Raucous JAUKUS. You know the saying: Three is a crowd, four is a party. Apparently that doesn’t go for the AUKUS military alliance between the United States, Australia, and the United Kingdom, which started with plans to develop a nuclear submarine for Canberra and is expanding to cooperation over hypersonic weapons and the electromagnetic spectrum.

Japanese and U.S. officials are shooting down rumors that Tokyo, one of the United States’ closest allies in the Indo-Pacific, will be next to join the alliance. “It is not a ‘JAUKUS’ plan,” White House press secretary Jen Psaki said this week of the alliance’s acronym, which would get even more AUK-ward if Japan joined up.

Gun show. The Biden administration is set to send $800 million more in military aid to Ukraine, including howitzer artillery systems, Humvees, armored personnel carriers, and Soviet-era Mi-17 helicopters originally destined for the Afghan military—all weapons the United States has never provided to Ukraine before.

The beefed-up weapons package is a sign of how seriously Washington is taking the possibility of a pitched battle in Ukraine’s eastern Donbas region, as Russian troops are resetting for fighting there.
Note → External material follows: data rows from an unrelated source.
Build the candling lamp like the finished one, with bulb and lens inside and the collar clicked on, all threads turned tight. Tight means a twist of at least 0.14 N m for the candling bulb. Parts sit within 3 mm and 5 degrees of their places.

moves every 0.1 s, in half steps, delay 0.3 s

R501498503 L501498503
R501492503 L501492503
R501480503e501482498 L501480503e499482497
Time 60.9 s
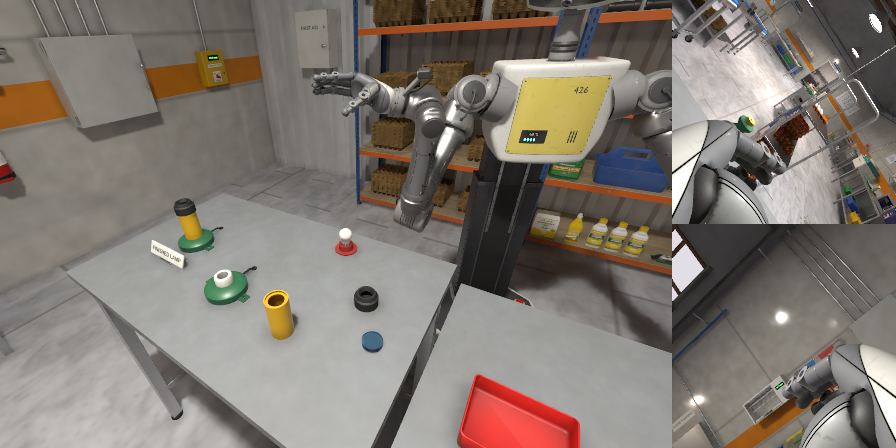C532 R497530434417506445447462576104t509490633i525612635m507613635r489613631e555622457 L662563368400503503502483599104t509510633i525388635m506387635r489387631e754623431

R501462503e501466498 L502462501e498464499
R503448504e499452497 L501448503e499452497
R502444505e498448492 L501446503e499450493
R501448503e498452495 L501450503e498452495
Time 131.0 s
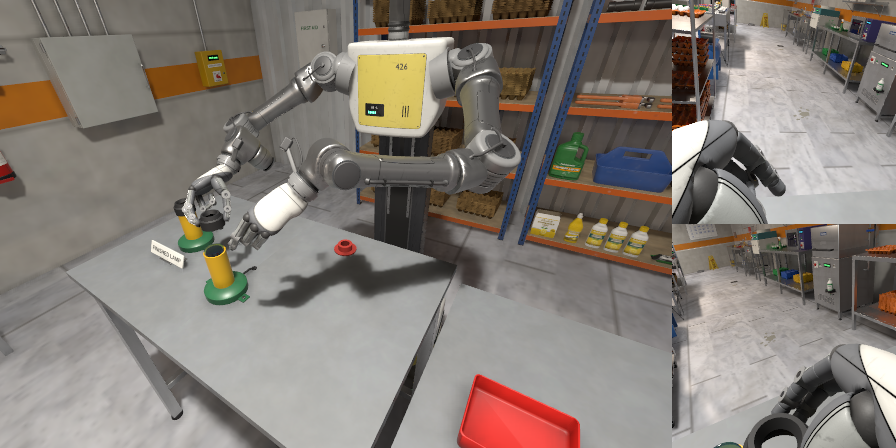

Also on the way: More Switchblade drone systems and Javelin anti-tank missiles.

Vlad is mad. Russia is really not happy about the now very public rumblings that Finland and Sweden could join the 30-member NATO alliance as early as this summer after the Russian invasion of Ukraine.

After a joint press conference between the two countries’ leaders to announce their possible NATO ambitions on Wednesday, Dmitry Medvedev, one of Vladimir Putin’s top allies and Russia’s former president, said Russia would have to “balance” the situation in the Baltics if more nations join—likely meaning that Moscow could deploy nuclear weapons to Kaliningrad, the small exclave of Russian territory adjoining the Baltic countries. “There can be no more talk of any nuclear-free status for the Baltic. The balance must be restored,” Medvedev said on Telegram.


Snapshot 

Silhouettes of soldiers hanging in the sky holding on to ropes. Clouds and blue skies are behind them.
Silhouettes of soldiers hanging in the sky holding on to ropes. Clouds and blue skies are behind them.

Troops from the Polish 18th Mechanized Division and the U.S. 82nd Airborne Division take part in tactical and fire training drills in Nowa Deba, Poland, on April 8.Jeff J. Mitchell/Getty Images


Put on Your Radar

April 14: U.S. Secretary of State Antony Blinken is scheduled to meet with his Dutch counterpart, Wopke Hoekstra, during the latter’s visit to Washington.

April 20: G-20 finance ministers are scheduled to meet.


Quote of the Week

“Russia counted on capturing Ukraine within five days. That was the deadline they established for obliterating our country and destroying our democracy. But they had no idea who they were up against.”

—Ukrainian President Volodymyr Zelensky in a daily address on April 13. 


Whiskey Tango Foxtrot

Swords go in your checked luggage, not your carry-on. Transportation Security Administration officers at the Boston airport stopped a passenger going through security over his cane … which secretly concealed a sword. Apparently the traveler was just as surprised as the officers; he told them he had “no idea” his cane had a secret compartment with a sword in it.

He’s the bomb. OK, we know this is a lot of dog content for one newsletter, but remember our buddy Patron, the Jack Russell terrier in Chernihiv who’s helping Ukrainian authorities sniff out explosives? He has discovered more than 100 mines, Ukraine’s general staff said in a tweet on Tuesday. And his handlers have put a strap on his back to carry him around.